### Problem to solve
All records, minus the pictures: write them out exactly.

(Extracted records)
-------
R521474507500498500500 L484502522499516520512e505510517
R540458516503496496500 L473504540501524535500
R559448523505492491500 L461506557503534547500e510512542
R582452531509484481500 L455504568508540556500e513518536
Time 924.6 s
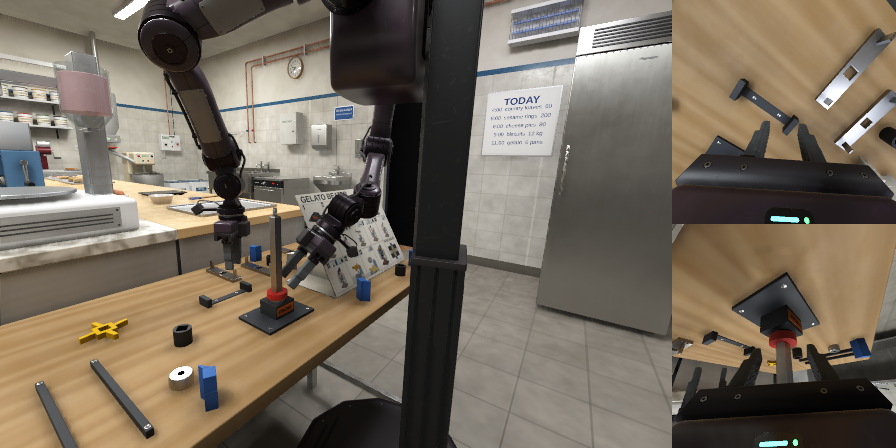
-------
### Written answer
R521474507500498500500 L484502522499516520512e505510517
R540458516503496496500 L473504540501524535500
R559448523505492491500 L461506557503534547500e510512542
R582452531509484481500 L455504568508540556500e513518536
Time 924.6 s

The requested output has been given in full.